Commodore (Siemens) Bildschirmtext II Decoder Cartridge
Bildschirmtext (Btx) was a German online service that existed from 1983 to 2001.
To use the service with a C64, this decoder cartridge was required, which connected to the expansion port.
The cartridge is actually a Siemens product, it’s just Commodore-branded.
The sticker says:
- SIEMENS
- Universal Btx Decoder
- S30817-S721-B101-7/02 EX/W8
- A30817-X732-B100-4-11
- Commodore Artikel Nr. 606491
The box with the Deutsche Bundespost logo is the registration (A506 131V). At the time, only explicitly Post-approved devices and software were allowed to be used for participating in Bildschirmtext.
(This is the “Btx Decoder Modul II”, even though the cartridge doesn’t say so. There was a completely different first model.)
There are three DIN ports at the back, from left to right:
- Modem: This connects to the proprietary Deutsche Bundespost “DBT-03” modem (1200 baud down, 75 baud up).
- RGB: This is for connecting an analog RGB monitor.
- FBAS: This port is identical to the C64 video port and allows using a C64 monitor.
The Post-approval for participating in Bildschirmtext required the decoder to be able to show a pixel-exact image of the service (480×240 pixels with 32 out of 4096 colors)1. Since the VIC-II in the C64 could not meet this, the decoder cartridge had its own video controller and therefore its own video ports.
The board reveals that the cartridge doesn’t only have its own video chip, it also has its own CPU, RAM and ROM – it’s a complete computer that only connects to the C64 in order to reuse the keyboard and the disk drive.

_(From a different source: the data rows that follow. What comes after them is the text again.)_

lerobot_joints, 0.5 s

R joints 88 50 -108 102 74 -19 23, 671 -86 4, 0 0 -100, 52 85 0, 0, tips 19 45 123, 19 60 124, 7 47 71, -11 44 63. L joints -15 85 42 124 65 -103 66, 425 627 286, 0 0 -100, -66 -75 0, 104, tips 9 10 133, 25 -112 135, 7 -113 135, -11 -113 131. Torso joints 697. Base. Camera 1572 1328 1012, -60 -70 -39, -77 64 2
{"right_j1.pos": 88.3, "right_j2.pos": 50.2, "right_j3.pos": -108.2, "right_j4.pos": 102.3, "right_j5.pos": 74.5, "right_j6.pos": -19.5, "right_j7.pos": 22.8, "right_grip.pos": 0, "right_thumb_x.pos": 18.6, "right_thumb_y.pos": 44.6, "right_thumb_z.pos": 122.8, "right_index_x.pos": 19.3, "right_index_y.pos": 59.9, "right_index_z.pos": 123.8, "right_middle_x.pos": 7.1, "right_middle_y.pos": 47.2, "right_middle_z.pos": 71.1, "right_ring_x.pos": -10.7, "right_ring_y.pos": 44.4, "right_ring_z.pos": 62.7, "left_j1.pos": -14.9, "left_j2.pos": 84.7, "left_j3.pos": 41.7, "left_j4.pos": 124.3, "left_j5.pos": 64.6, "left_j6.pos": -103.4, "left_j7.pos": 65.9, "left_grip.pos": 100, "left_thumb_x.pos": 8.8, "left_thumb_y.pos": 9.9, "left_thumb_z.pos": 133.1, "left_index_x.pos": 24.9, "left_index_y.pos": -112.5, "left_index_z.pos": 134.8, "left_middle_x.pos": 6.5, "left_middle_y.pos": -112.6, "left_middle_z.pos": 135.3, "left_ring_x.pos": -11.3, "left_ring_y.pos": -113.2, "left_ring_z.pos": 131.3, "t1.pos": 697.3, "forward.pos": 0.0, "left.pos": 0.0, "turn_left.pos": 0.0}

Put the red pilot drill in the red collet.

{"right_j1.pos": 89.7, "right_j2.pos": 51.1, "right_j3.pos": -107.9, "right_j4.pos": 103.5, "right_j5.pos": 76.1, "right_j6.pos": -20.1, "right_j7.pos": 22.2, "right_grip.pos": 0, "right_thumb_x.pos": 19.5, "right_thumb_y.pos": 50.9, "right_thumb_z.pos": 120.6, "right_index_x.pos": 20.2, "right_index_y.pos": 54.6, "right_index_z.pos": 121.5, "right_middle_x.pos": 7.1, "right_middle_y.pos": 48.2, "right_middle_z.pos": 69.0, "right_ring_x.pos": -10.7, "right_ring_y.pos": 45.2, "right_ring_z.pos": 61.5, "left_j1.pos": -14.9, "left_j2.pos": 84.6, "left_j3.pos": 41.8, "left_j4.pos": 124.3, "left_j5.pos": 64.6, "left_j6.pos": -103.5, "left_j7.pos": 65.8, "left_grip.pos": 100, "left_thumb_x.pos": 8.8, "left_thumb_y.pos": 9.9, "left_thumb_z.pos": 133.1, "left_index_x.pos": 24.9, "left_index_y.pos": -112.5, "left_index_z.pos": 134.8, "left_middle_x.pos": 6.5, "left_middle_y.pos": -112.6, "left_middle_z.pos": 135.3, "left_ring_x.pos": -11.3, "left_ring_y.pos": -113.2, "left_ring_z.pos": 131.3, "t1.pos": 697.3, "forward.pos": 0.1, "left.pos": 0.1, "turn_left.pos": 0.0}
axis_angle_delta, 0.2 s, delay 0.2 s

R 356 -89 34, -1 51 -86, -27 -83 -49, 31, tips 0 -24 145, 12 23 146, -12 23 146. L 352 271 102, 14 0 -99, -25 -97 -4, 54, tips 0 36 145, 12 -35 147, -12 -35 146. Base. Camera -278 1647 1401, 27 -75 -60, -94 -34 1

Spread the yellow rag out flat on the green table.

These are the major chips:
- Motorola MC6803: a 6800-family microcontroller
- Motorola MC68HC34: Dual-Port Memory Unit
- 64 KB RAM (two 41464 64Kx4 DRAM)
- 32 KB EPROM
- D65040GF206: NEC µPD65000 series CMOS gate array
The communication with the modem, the decoding of the CEPT data stream and the interaction with the Btx service are handled by 6800 CPU and the software in the EPROM.
I am assuming the software writes the RGB values of every single scanline into the dual-port memory in real-time, which the gate array then reads to generate the video signal – like on the Atari VCS and the Sinclair ZX81. This keeps the complexity of the video hardware minimal.
The chipset and the firmware are probably very similar to the technology used in dedicated Bildschirmtext terminals.
Gallery:
source: pagetable.com
This is what happens when old men in suits, totally out of touch with what a consumer would want, gets to make important decisions.
There is a reson for Videotex being a success in France, as Minitel, and a failure (as a mass market consumer product) elsewhere. I bet that the price were a great reason for it not being a success in West Germany. Meanwhile in Sweden we had a ROM cartridge called Teledata 64 with just an eprom with software for the C64, and a modem mostly consisting of an AMD WorldModem chip, a few switches and a realay, connected to the C64 user port (much like a ram expansion on a ZX81). It still was a failure but that was due to the same kind of old men in suits making poor decisions, filling the major state telecom monopoly Videotex service with stuff that were only of interest to other old men in suits, like stock exchange rates.